Es glückte dir, mir zu entkommen. Dieses Mal aber sollst du mir nicht entfliehen. Das erste wird sein, daß ich dir die Augenlider abschneiden lasse, damit du die Segnungen des Schlafes entbehrst und unter der Folter der Ruhelosigkeit langsam dahinstirbst!«
»Du wirst eher sterben als ich, und Allah wird deine Seele unter diejenigen Martern stellen, welche du für mich bestimmt hast und doch nicht an mir auszuführen vermagst.«
Ich sagte das, weil eine innere Stimme mir versicherte, daß ich auch dieses Mal entkommen werde. Ich verzweifelte keineswegs, sondern vertraute auf Gott, auf mein so oft erprobtes Glück, auf meinen Scharfsinn und meine Körperkraft. Uebrigens wußte ich, daß er sich hüten werde, schon jetzt meinen Körper zu verletzen. Eine Erkrankung meinerseits hätte seinen Marsch aufgehalten, und es lag doch jedenfalls in seiner Absicht, mich für längere Martern aufzubewahren.

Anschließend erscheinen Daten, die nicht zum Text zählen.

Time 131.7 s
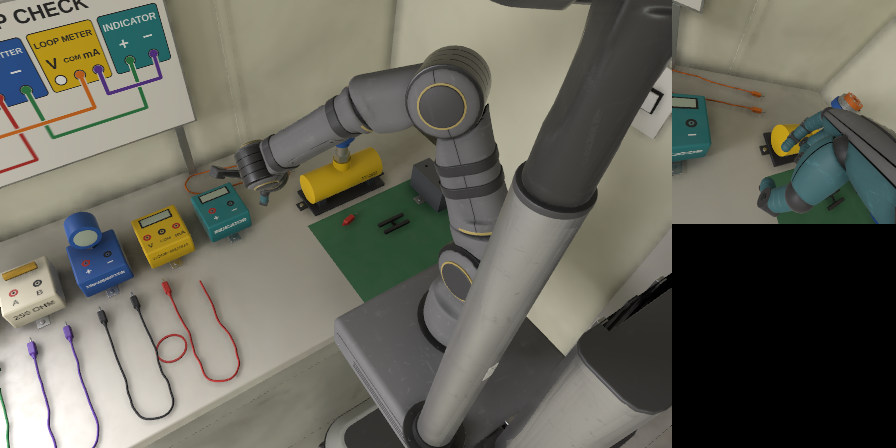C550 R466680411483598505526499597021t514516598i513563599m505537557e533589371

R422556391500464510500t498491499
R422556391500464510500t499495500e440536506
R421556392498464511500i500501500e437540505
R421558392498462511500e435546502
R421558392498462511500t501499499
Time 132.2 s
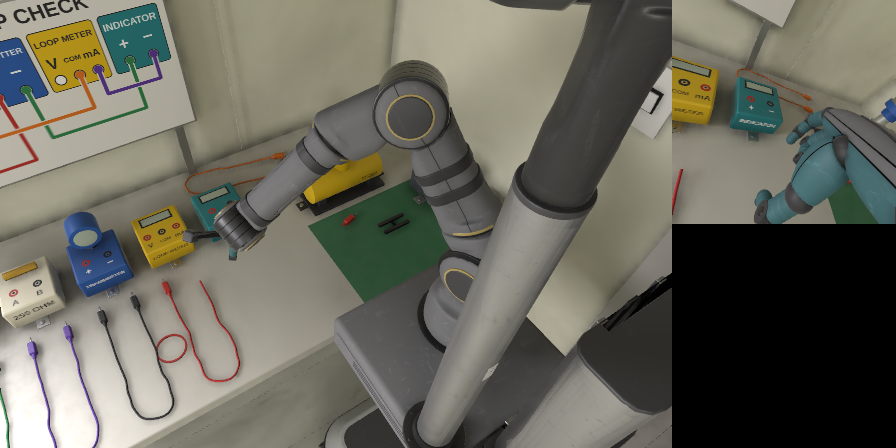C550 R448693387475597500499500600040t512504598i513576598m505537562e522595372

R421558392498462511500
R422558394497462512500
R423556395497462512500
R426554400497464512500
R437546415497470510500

»Nicht auszuführen?« schrie er mich an. »Es bedarf nur eines Wortes von mir, so wird mein Befehl erfüllt; aber ich habe jetzt weder Zeit noch Lust dazu. Zu allererst werde ich dich mit dem Anblicke derer peinigen, welche du zu retten gekommen bist. Ihre Schmerzen werden auch dich elend machen. Du meinst, ich werde eher sterben als du? Hüte dich, zu glauben, daß man dich befreien werde! Ich weiß, auf wen du rechnest; aber deine Hoffnungen werden zu schanden gemacht.«
»Nichts, gar nichts weißt du!« behauptete ich, um ihn zu reizen, mir das, was er wußte, zu sagen.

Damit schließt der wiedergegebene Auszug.